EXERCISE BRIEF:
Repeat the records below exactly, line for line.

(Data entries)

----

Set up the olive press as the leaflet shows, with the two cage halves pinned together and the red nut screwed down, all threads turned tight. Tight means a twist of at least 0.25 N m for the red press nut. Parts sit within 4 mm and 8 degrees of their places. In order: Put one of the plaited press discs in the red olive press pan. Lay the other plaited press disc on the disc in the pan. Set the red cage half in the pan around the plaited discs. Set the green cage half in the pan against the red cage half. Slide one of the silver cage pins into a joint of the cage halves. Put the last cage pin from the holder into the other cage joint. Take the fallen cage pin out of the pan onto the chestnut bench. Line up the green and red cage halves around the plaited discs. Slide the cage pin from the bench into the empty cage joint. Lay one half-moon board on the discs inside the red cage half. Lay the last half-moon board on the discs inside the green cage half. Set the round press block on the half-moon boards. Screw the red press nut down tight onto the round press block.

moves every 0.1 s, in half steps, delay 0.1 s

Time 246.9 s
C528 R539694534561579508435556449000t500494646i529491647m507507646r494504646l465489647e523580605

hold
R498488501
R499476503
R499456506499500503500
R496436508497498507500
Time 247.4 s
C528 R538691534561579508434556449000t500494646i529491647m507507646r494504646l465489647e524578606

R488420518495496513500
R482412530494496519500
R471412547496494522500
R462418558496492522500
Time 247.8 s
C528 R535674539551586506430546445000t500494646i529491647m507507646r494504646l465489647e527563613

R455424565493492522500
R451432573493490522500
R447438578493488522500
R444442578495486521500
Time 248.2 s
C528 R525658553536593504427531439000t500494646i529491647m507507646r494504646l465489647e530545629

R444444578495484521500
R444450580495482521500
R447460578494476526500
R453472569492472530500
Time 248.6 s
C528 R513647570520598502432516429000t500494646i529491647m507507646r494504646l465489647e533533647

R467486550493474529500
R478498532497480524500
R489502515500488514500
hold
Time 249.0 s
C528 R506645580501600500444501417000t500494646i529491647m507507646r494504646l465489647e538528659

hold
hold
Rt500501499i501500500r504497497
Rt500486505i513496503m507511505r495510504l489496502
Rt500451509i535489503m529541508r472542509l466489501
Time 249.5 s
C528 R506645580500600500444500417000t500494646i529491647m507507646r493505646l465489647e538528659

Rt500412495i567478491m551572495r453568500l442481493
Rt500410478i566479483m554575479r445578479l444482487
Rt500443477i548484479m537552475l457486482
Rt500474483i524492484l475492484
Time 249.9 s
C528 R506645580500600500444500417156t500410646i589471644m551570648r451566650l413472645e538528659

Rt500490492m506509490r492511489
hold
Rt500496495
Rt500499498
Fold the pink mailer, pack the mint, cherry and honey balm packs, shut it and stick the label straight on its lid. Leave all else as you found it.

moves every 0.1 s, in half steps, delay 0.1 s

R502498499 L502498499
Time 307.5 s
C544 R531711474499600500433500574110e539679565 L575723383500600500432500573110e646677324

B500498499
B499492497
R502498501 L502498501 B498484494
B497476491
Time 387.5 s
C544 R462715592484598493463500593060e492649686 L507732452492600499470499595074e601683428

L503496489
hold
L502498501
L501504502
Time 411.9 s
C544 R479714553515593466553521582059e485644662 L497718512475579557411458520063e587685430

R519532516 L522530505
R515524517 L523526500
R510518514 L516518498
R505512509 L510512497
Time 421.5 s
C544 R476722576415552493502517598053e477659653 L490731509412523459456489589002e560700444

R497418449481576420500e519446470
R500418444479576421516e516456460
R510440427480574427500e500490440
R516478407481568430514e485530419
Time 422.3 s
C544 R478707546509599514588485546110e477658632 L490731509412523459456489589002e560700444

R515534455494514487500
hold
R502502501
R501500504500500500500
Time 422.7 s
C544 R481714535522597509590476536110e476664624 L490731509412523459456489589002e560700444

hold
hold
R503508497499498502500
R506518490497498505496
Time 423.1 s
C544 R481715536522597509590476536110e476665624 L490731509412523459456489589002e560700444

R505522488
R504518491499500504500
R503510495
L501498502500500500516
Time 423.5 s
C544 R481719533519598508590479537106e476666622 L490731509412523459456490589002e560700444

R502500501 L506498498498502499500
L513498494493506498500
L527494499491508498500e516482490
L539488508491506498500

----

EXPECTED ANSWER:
Set up the olive press as the leaflet shows, with the two cage halves pinned together and the red nut screwed down, all threads turned tight. Tight means a twist of at least 0.25 N m for the red press nut. Parts sit within 4 mm and 8 degrees of their places. In order: Put one of the plaited press discs in the red olive press pan. Lay the other plaited press disc on the disc in the pan. Set the red cage half in the pan around the plaited discs. Set the green cage half in the pan against the red cage half. Slide one of the silver cage pins into a joint of the cage halves. Put the last cage pin from the holder into the other cage joint. Take the fallen cage pin out of the pan onto the chestnut bench. Line up the green and red cage halves around the plaited discs. Slide the cage pin from the bench into the empty cage joint. Lay one half-moon board on the discs inside the red cage half. Lay the last half-moon board on the discs inside the green cage half. Set the round press block on the half-moon boards. Screw the red press nut down tight onto the round press block.

moves every 0.1 s, in half steps, delay 0.1 s

Time 246.9 s
C528 R539694534561579508435556449000t500494646i529491647m507507646r494504646l465489647e523580605

hold
R498488501
R499476503
R499456506499500503500
R496436508497498507500
Time 247.4 s
C528 R538691534561579508434556449000t500494646i529491647m507507646r494504646l465489647e524578606

R488420518495496513500
R482412530494496519500
R471412547496494522500
R462418558496492522500
Time 247.8 s
C528 R535674539551586506430546445000t500494646i529491647m507507646r494504646l465489647e527563613

R455424565493492522500
R451432573493490522500
R447438578493488522500
R444442578495486521500
Time 248.2 s
C528 R525658553536593504427531439000t500494646i529491647m507507646r494504646l465489647e530545629

R444444578495484521500
R444450580495482521500
R447460578494476526500
R453472569492472530500
Time 248.6 s
C528 R513647570520598502432516429000t500494646i529491647m507507646r494504646l465489647e533533647

R467486550493474529500
R478498532497480524500
R489502515500488514500
hold
Time 249.0 s
C528 R506645580501600500444501417000t500494646i529491647m507507646r494504646l465489647e538528659

hold
hold
Rt500501499i501500500r504497497
Rt500486505i513496503m507511505r495510504l489496502
Rt500451509i535489503m529541508r472542509l466489501
Time 249.5 s
C528 R506645580500600500444500417000t500494646i529491647m507507646r493505646l465489647e538528659

Rt500412495i567478491m551572495r453568500l442481493
Rt500410478i566479483m554575479r445578479l444482487
Rt500443477i548484479m537552475l457486482
Rt500474483i524492484l475492484
Time 249.9 s
C528 R506645580500600500444500417156t500410646i589471644m551570648r451566650l413472645e538528659

Rt500490492m506509490r492511489
hold
Rt500496495
Rt500499498
Fold the pink mailer, pack the mint, cherry and honey balm packs, shut it and stick the label straight on its lid. Leave all else as you found it.

moves every 0.1 s, in half steps, delay 0.1 s

R502498499 L502498499
Time 307.5 s
C544 R531711474499600500433500574110e539679565 L575723383500600500432500573110e646677324

B500498499
B499492497
R502498501 L502498501 B498484494
B497476491
Time 387.5 s
C544 R462715592484598493463500593060e492649686 L507732452492600499470499595074e601683428

L503496489
hold
L502498501
L501504502
Time 411.9 s
C544 R479714553515593466553521582059e485644662 L497718512475579557411458520063e587685430

R519532516 L522530505
R515524517 L523526500
R510518514 L516518498
R505512509 L510512497
Time 421.5 s
C544 R476722576415552493502517598053e477659653 L490731509412523459456489589002e560700444

R497418449481576420500e519446470
R500418444479576421516e516456460
R510440427480574427500e500490440
R516478407481568430514e485530419
Time 422.3 s
C544 R478707546509599514588485546110e477658632 L490731509412523459456489589002e560700444

R515534455494514487500
hold
R502502501
R501500504500500500500
Time 422.7 s
C544 R481714535522597509590476536110e476664624 L490731509412523459456489589002e560700444

hold
hold
R503508497499498502500
R506518490497498505496
Time 423.1 s
C544 R481715536522597509590476536110e476665624 L490731509412523459456489589002e560700444

R505522488
R504518491499500504500
R503510495
L501498502500500500516
Time 423.5 s
C544 R481719533519598508590479537106e476666622 L490731509412523459456490589002e560700444

R502500501 L506498498498502499500
L513498494493506498500
L527494499491508498500e516482490
L539488508491506498500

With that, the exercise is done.